Incident Title: Unplanned Outage Due to Recursion Issue in Salesforce Integration
Date: 3/15/2025
Duration: Approximately 5 hours
Impact: Intermittent errors in token creation affecting internal and external users

Leadup

The incident was triggered by a planned upgrade to a new version ("Winter 24") for a merchant's Salesforce integration with Authvia. A significant change involved modifying the ContactHandler to run as Queueable instead of using Future methods.

Fault

During the implementation, a custom flow within that merchant's Salesforce system, named "Contact Update - Provision Contact with AuthVia," inadvertently initiated a recursive process. This recursion occurred when the trigger was executed by users lacking necessary permissions in Authvia's Salesforce integration. This situation led to the recursion within the "ContactTrigger" class, which calls the "ContactHandler."

Impact

The recursive loop resulted in intermittent failures during token creation, impacting both internal and external user operations.

Detection

The incident was identified at 15:10 UTC when John observed an unusually high error rate in the api-base-authorizer during his routine check-up using NewRelic. Concurrently, A partner reported multiple errors affecting a significant portion of their API interactions.

Response

A rapid response involved multiple team members:

  • 15:10 UTC: John immediately alerted Matt Fillion.
  • 15:14 UTC: Matt reached out to Jeffrey Morales.
  • 15:16 UTC: A P2 level was declared, and a dedicated Slack channel was established for incident tracking.
  • By 16:30 UTC: The problematic application for Authvia in Salesforce was disabled, stabilizing the system.
  • 19:18 UTC: A code fix was implemented and deployed.

Recovery

By 16:30 UTC, disabling the application resolved the immediate instability.
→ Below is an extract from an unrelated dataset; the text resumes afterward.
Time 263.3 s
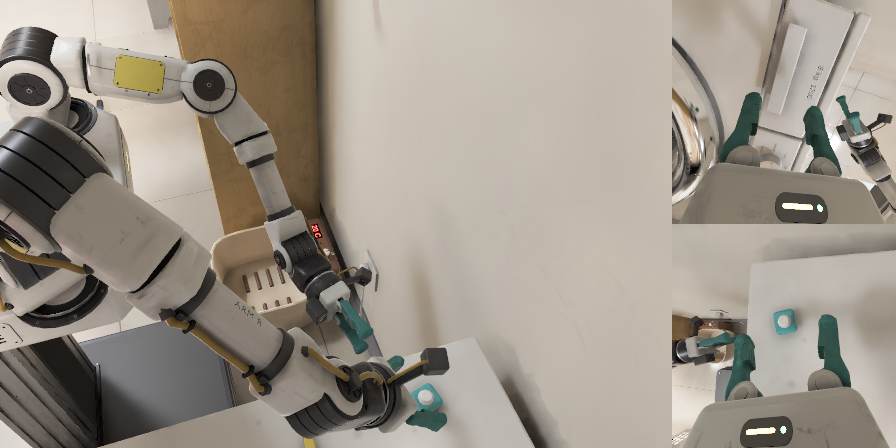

The final resolution came at 19:18 UTC with a deployed code fix.

Timeline

A detailed timeline from the JWT token creation issue at 13:10 UTC to the incident resolution at 20:00 UTC outlines the sequence of events, detection, response, and resolution stages.

Root Cause Analysis

The recursive triggering in Salesforce was traced back to a lack of appropriate permissions for the user, which was unexpected and led to a system overload due to the recursive function calls.

Blameless Root Cause

The incident was caused by an unexpected volume of requests due to a recursive process in Salesforce integration. Future prevention will involve implementing a new library fix to improve cross-lambda invocations.

Lessons Learned and Follow-up

  • Improvements: Enhancing cross-lambda invocation mechanisms.
  • Follow-up Task: Implement caching for certain services to reduce unnecessary inter-service requests. A Jira issue will be created to track this task.

Conclusion

This incident underscores the importance of thorough testing, especially when implementing changes in complex integrated systems. By addressing the identified root cause and implementing the recommended changes, we aim to prevent similar incidents in the future.

Posted Mar 26, 2024 - 14:19 PDT

Resolved
This incident has been resolved.
Posted Mar 15, 2024 - 13:00 PDT
Monitoring
We have released a fix that will resolve Authvia for Salesforce issues. We will continue to monitor errors
Posted Mar 15, 2024 - 12:18 PDT
Update
All services are looking normal with the exception of Salesforce
Posted Mar 15, 2024 - 10:28 PDT
Update
An unprecedented amount of traffic from one of our integration partners overloaded one of our services. We have disabled access to this partner and are working on a more permanent solution to avoid this problem going forward.
Posted Mar 15, 2024 - 09:39 PDT
Identified
The issue has been identified and a fix is being implemented.
Posted Mar 15, 2024 - 09:38 PDT
Update
We are continuing to investigate this issue.
Posted Mar 15, 2024 - 09:20 PDT
Investigating
Using our JWT creation our system is intermittently failing to provide a token
Posted Mar 15, 2024 - 06:10 PDT
This incident affected: lock.authvia.com, app.authvia.net, Integrations (Salesforce Bill N Pay), and api.authvia.com (authorization-service).